Ein spektakulärer Prozess hat einen erschütternden Verrat innerhalb des deutschen Justizsystems aufgedeckt: Yashar G., ein Staatsanwalt, unterstützte jahrelang im Geheimen zwei der berüchtigtsten Drogenhändler Hannovers, indem er interne Ermittlungserkenntnisse an sie weitergab. Seine Handlungen ermöglichten es den Kartellbossen, unterzutauchen und sich neu zu formieren – die Behörden standen vor einem Rätsel.

Doch auch mit dem Abschluss des Verfahrens bleiben zentrale Fragen offen: Wie konnte der Maulwurf jahrelang unentdeckt agieren? Und warum wurden Warnsignale ignoriert?

Der Fall begann sich im März 2022 zu entwirren, als die Polizei eine Immobilie durchsuchte, die mit dem Drogenring in Verbindung stand. Die Beamten fanden voll bekleidete Personen beim Frühstück vor – ein klares Indiz dafür, dass sie vorgewarnt worden waren. Belastendes Material war bereits beiseitegeschafft, die Drahtzieher hatten sich längst ins Ausland abgesetzt. Später stellten die Ermittler fest: Yashar G. hatte den Beschuldigten über einen unbekannten Zeitraum hinweg gezielt Informationen zugespielt und ihnen so die Flucht ermöglicht.

Die beiden Angeklagten, die als Hannovers "größte Drogenhändler" galten, prahlten damit, in der "Champions League der Dealer" zu spielen. Während des Prozesses stand vor allem ihre individuelle Schuld im Fokus – die politischen Folgen des Skandals blieben weitgehend ausgeklammert. Yashar G. zeigte zwar Reue, doch das Gericht wertete seine Aussage als unglaubwürdig, nachdem er seine Ex-Freundin aggressiv befragt und versucht hatte, die Schuld auf sie abzuwälzen.

Das Geld, das Yashar G. angeblich durch seinen Verrat erhalten haben soll, wurde trotz intensiver Fahndung nie gefunden. Seine Motive bleiben rätselhaft, und in den Akten finden sich keine Hinweise auf sein Doppelleben – zumindest nicht vor Ende Oktober 2024. Die Konsequenzen sind verheerend: Aufgrund seiner Verurteilung wird ihm für Jahre die Ausübung des Anwaltsberufs untersagt.
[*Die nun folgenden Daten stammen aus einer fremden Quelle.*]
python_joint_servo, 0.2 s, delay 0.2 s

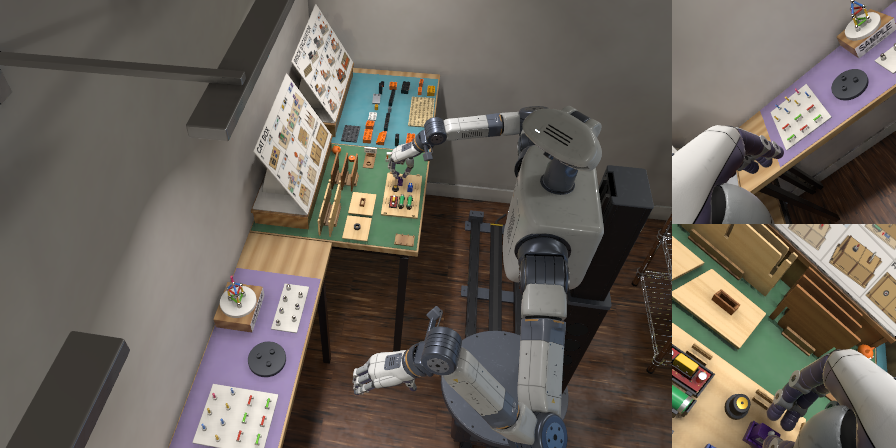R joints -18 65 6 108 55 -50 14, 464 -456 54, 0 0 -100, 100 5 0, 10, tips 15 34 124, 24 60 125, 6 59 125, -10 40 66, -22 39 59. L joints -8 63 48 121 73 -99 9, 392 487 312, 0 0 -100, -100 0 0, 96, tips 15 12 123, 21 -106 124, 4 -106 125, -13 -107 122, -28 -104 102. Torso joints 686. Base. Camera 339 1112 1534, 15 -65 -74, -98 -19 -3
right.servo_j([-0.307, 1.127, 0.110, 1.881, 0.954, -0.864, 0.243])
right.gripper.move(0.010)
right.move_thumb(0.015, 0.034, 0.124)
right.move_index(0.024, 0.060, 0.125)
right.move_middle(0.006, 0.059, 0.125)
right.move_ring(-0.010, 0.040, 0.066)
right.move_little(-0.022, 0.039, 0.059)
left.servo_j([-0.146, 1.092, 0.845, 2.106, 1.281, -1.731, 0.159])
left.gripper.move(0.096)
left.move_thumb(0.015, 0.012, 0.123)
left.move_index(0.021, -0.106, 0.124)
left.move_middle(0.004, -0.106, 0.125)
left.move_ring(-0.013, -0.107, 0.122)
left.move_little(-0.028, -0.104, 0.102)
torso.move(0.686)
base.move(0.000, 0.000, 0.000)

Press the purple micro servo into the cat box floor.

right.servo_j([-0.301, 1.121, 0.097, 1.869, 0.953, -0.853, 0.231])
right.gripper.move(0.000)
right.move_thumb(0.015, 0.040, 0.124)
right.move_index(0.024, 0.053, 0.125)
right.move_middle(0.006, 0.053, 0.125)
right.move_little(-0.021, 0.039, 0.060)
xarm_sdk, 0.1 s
Ein parlamentarischer Untersuchungsausschuss soll nun klären, wie der Informant so lange unentdeckt bleiben konnte. Ab April werden Abgeordnete zudem prüfen, warum erste Warnungen vor seinem Verhalten in den Wind geschlagen wurden – und welche politischen Folgen der Skandal nach sich zieht.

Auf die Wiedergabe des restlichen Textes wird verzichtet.